The cross sections for these pair production cross sections as well as for many other high energy processes are described by perturbative QCD in terms of the coupling αs and the quark masses as free parameters. Project B2 is studying the connection of these parameters to hadronic quantities, like meson and baryon masses, by lattice simulations. Hadron masses are measured very precisely and, thus, they can provide very accurate information on QCD input parameters in principle. Because of the non-perturbative character of the bound-state problems, such a program is best addressed by matching lattice calculations with perturbation theory. Intrinsically, this is a multi-scale problem which requires the development of special techniques. Additional simplifications, like unphysical quark masses, have been necessary in the past and are still required, but will be eliminated step by step. From comparison with measured mass values, the calculations will produce improved determinations of quark masses and λQCD, which can then be turned to an improved prediction αs at high energies.

Project B3 aims at improving our knowledge of parton distribution functions (PDFs), by combining perturbation theory, phenomenology and lattice simulations. The calculation of moments of PDFs on the lattice provides ab-initio information, once small enough quark masses can be simulated. On the other hand, the direct extraction of PDFs from precision data will be improved by pushing the needed perturbative calculations to 3-loop order. In order to achieve this, new calculational tools will be developed which can also be used in other multi-loop problems. The results will then be used to perform world data analyses of both unpolarised and polarised PDFs and to apply them to improved inclusive cross section predictions for the LHC. The direct comparison of moments of PDFs as determined from experiment with those calculated on the lattice, will provide interesting information on the validity range of the perturbative treatment. These comparisons will also provide improved information on other QCD parameters, like the strong coupling constant, αs.

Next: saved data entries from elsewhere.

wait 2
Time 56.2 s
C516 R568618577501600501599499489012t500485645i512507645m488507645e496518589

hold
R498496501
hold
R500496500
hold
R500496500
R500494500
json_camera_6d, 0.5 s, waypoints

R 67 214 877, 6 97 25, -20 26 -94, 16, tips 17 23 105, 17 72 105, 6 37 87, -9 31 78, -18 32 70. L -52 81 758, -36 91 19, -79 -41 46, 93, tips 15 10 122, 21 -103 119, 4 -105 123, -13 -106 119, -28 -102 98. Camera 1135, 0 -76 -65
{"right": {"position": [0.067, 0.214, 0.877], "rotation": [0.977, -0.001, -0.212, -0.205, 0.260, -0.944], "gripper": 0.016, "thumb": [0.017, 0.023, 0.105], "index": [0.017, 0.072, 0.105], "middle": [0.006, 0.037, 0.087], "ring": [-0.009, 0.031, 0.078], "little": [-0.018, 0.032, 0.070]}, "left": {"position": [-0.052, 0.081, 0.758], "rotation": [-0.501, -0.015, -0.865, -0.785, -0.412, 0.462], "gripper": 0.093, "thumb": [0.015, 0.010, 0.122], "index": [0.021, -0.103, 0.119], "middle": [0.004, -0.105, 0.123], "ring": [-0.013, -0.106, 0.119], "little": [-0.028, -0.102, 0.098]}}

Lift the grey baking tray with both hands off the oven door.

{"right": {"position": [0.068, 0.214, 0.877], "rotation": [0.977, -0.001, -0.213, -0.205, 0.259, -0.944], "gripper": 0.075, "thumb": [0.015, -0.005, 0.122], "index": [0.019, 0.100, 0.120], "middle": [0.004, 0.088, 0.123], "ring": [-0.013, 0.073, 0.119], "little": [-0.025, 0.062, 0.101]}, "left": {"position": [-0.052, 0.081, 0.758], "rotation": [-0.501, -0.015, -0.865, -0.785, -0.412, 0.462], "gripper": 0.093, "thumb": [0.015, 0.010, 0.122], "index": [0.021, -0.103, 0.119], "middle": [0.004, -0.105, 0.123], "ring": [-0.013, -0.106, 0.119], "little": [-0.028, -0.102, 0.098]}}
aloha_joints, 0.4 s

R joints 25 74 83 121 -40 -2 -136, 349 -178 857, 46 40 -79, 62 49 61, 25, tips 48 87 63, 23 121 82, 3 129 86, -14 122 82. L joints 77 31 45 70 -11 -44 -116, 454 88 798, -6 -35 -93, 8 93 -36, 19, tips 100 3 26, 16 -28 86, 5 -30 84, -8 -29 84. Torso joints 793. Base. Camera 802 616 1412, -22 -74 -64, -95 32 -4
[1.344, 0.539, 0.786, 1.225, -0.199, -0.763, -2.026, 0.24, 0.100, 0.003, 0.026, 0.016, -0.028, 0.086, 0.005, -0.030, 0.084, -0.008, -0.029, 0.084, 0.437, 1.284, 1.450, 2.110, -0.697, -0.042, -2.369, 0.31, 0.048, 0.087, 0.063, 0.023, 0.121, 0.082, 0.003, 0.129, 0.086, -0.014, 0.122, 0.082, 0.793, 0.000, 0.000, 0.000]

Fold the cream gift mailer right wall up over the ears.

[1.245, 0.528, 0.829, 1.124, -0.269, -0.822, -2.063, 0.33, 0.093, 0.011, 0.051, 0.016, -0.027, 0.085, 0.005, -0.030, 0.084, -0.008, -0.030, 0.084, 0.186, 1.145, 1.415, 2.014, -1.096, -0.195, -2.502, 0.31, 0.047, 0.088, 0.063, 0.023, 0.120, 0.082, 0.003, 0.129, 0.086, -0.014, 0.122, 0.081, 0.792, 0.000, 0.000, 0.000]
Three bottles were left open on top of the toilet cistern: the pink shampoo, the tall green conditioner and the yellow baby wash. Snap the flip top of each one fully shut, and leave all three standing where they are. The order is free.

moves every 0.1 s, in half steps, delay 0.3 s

The heavy particles mentioned above all decay rapidly, at time scales which are short compared to the QCD scale but long compared to their mass. The systematic treatment of such unstable particles (narrow resonances) in quantum field theories requires methods that go beyond the standard diagrammatic expansion in the coupling constant. The origin and solution of the problem lie in the existence of two separate scales, mass and width, which allow to construct an effective field theory. In project B4 the appropriate effective field theory has been developed and will be further refined. This effective field theory approach as well as the complex mass scheme are then employed in parallel to predict quantum corrections to the production and subsequent decay of unstable particles, primarily weak gauge bosons and top quarks, in high-energy collisions.

The discovery and interpretation of new physics at the LHC, for example Higgs production or supersymmetry, requires precise calculations for signal and background processes. In project B5 the radiative corrections to various production and decay processes of particular phenomenological relevance will be determined. On the one hand these are NLO QCD corrections to multi-parton processes like WWjj production. On the other hand, improved relations between particle masses and model parameters of SM extensions, like supersymmetric models, will be determined and thus provide the basis for a precise interpretation of experimental data. The NLO multi-parton cross sections will be further improved by matching them with existing parton shower programs, and also a better treatment of final state photons is planned, namely the collinear emission of photons from quarks will be modelled non-perturbatively with the help of fragmentation functions. The precise predictions will then form the basis of detailed phenomenological investigations in Higgs physics and of physics beyond the Standard Model.